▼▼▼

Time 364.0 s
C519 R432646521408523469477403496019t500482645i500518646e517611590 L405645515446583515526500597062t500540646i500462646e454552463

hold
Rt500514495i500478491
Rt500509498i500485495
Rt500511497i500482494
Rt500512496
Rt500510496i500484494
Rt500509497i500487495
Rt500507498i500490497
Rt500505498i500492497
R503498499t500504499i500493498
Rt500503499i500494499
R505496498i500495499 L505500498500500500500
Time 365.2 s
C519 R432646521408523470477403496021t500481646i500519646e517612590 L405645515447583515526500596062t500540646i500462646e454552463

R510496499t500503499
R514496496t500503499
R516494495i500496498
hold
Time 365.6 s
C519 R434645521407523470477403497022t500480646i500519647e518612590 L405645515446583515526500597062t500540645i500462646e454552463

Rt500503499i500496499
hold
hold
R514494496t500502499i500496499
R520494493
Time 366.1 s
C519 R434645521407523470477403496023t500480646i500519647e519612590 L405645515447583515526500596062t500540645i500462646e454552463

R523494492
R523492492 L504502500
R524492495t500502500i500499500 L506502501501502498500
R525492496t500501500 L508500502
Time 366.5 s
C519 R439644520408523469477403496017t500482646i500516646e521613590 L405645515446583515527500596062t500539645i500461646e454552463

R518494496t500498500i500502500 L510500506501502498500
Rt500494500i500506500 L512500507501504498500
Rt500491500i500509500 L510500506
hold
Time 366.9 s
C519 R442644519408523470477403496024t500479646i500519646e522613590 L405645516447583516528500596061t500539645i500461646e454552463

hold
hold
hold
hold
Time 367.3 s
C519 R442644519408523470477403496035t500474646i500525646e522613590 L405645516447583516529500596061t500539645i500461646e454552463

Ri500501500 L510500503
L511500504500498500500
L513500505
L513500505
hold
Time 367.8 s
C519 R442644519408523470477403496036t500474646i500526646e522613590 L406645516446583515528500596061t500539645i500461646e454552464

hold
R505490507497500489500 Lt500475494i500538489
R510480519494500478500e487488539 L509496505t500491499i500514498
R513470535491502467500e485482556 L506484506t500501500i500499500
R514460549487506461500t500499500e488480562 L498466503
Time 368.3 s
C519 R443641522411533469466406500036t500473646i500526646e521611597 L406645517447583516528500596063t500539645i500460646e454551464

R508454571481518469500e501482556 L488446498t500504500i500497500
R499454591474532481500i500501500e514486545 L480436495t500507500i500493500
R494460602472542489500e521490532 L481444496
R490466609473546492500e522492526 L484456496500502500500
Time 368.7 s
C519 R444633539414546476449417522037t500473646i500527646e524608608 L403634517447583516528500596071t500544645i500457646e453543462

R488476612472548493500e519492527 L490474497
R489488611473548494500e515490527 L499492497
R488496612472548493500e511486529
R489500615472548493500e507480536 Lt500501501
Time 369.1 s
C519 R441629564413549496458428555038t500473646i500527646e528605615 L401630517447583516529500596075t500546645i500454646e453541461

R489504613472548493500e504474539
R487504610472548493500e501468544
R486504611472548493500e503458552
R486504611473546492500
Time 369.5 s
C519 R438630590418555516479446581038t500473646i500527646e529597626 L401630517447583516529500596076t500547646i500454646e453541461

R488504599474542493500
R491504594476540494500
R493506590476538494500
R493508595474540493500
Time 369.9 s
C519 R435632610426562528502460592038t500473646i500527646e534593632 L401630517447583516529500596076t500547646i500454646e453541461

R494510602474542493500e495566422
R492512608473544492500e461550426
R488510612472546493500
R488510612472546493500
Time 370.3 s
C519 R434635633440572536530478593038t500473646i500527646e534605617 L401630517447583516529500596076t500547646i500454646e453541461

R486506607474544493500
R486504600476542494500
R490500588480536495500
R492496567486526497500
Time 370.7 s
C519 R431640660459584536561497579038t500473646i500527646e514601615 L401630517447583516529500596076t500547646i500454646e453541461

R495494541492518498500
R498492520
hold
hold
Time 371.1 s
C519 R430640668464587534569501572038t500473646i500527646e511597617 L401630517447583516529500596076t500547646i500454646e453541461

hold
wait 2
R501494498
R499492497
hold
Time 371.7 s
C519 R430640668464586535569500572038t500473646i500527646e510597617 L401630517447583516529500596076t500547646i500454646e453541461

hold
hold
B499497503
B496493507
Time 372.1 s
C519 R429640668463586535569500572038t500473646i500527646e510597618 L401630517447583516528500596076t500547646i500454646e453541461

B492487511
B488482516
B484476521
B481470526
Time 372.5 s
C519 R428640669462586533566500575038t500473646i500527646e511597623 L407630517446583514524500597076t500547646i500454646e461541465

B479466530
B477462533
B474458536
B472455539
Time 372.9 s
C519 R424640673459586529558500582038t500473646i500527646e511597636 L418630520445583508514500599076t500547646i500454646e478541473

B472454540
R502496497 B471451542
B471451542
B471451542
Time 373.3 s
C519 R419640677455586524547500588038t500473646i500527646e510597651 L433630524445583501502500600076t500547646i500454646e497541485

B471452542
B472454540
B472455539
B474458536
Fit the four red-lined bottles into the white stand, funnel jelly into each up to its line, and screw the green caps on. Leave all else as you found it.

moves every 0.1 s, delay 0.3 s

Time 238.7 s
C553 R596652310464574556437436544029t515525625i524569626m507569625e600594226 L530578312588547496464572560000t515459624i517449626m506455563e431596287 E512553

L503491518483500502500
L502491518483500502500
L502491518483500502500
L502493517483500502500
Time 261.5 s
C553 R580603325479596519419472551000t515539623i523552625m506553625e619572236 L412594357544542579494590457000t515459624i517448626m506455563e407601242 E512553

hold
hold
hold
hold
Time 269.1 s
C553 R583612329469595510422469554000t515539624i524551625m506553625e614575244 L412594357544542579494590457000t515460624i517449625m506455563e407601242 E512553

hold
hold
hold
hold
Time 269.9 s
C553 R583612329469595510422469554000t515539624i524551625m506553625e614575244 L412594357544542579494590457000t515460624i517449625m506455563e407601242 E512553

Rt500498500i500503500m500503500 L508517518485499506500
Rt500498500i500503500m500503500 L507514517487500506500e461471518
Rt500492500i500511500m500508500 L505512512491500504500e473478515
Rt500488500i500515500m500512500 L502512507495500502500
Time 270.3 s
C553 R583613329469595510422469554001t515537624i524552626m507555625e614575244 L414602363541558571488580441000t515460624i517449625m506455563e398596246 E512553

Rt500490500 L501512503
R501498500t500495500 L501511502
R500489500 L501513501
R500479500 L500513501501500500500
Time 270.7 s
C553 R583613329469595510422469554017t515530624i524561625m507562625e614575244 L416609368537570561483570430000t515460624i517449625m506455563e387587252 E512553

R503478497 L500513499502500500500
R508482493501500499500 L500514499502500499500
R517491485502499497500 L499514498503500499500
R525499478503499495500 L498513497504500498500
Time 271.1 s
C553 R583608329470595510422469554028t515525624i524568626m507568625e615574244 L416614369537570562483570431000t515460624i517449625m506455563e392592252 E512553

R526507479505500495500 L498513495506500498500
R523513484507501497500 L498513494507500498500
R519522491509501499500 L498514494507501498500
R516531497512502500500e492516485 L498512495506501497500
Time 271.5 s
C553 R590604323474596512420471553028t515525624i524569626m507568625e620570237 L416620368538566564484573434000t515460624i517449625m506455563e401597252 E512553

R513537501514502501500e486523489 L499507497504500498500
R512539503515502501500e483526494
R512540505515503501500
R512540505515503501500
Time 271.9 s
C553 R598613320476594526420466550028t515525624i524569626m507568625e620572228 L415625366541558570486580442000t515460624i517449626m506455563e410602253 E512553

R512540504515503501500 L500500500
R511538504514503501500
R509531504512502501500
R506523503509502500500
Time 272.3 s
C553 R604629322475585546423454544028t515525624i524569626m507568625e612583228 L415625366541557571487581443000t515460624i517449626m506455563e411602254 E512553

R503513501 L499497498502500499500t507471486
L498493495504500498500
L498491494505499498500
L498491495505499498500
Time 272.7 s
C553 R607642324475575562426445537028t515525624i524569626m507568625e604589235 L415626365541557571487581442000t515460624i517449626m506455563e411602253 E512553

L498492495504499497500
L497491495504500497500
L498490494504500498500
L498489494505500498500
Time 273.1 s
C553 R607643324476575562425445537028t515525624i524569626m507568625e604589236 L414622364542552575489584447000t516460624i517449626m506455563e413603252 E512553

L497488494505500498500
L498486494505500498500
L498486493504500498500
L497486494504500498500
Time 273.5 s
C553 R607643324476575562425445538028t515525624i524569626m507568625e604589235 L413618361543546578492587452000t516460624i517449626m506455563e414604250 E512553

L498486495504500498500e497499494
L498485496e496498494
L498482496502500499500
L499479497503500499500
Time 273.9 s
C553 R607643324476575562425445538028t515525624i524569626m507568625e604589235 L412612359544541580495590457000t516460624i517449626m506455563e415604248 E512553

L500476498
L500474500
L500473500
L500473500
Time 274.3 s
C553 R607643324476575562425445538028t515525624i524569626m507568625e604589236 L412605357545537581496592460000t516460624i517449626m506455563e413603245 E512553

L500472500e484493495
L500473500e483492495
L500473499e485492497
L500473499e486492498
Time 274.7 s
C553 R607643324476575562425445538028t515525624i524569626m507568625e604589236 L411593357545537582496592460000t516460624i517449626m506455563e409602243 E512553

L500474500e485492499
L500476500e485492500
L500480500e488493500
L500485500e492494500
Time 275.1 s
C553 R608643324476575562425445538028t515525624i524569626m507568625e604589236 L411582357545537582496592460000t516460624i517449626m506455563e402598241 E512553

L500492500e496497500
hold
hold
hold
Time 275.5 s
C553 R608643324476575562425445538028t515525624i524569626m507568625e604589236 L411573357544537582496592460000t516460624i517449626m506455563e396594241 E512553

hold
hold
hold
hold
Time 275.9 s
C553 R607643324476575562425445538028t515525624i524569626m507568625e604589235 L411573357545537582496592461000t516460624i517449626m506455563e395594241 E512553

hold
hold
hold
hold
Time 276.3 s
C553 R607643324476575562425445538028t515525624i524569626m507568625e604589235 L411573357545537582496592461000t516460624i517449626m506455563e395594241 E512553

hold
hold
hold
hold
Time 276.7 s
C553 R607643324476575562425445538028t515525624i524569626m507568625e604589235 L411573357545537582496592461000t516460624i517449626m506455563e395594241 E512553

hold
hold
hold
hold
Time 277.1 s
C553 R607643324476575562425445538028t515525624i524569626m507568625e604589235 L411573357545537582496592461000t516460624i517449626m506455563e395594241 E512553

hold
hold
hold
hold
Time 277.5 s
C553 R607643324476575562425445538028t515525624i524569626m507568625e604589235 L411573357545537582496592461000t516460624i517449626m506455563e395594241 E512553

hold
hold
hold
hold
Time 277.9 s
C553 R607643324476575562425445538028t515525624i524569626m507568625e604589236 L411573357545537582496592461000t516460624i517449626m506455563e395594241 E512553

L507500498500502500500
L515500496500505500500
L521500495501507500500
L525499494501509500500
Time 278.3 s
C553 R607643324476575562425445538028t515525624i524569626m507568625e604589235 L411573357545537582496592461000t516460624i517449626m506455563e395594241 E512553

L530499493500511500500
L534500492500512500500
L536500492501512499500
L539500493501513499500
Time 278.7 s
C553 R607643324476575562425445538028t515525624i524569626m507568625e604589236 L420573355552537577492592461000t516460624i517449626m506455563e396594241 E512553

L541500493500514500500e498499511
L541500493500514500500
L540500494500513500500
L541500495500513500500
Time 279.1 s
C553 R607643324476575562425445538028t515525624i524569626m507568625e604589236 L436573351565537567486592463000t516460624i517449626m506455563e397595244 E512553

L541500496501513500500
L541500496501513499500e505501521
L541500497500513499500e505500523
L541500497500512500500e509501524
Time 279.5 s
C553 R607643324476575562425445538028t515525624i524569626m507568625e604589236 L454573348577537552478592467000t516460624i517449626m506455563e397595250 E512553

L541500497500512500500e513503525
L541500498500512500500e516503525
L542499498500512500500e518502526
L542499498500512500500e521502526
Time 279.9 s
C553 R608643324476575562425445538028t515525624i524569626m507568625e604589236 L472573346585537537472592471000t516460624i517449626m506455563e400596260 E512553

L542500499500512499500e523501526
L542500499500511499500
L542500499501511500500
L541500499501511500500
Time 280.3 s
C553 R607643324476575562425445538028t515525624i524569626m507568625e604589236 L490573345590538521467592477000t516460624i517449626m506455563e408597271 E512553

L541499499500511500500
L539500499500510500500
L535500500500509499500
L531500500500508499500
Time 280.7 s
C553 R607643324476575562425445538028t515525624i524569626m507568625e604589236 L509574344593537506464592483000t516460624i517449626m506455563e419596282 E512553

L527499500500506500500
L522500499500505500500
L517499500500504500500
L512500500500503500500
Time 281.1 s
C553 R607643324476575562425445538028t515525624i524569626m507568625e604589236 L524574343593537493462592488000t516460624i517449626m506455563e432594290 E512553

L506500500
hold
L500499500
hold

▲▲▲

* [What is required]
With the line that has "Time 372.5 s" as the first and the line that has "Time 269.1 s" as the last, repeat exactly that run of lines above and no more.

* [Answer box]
Time 372.5 s
C519 R428640669462586533566500575038t500473646i500527646e511597623 L407630517446583514524500597076t500547646i500454646e461541465

B479466530
B477462533
B474458536
B472455539
Time 372.9 s
C519 R424640673459586529558500582038t500473646i500527646e511597636 L418630520445583508514500599076t500547646i500454646e478541473

B472454540
R502496497 B471451542
B471451542
B471451542
Time 373.3 s
C519 R419640677455586524547500588038t500473646i500527646e510597651 L433630524445583501502500600076t500547646i500454646e497541485

B471452542
B472454540
B472455539
B474458536
Fit the four red-lined bottles into the white stand, funnel jelly into each up to its line, and screw the green caps on. Leave all else as you found it.

moves every 0.1 s, delay 0.3 s

Time 238.7 s
C553 R596652310464574556437436544029t515525625i524569626m507569625e600594226 L530578312588547496464572560000t515459624i517449626m506455563e431596287 E512553

L503491518483500502500
L502491518483500502500
L502491518483500502500
L502493517483500502500
Time 261.5 s
C553 R580603325479596519419472551000t515539623i523552625m506553625e619572236 L412594357544542579494590457000t515459624i517448626m506455563e407601242 E512553

hold
hold
hold
hold
Time 269.1 s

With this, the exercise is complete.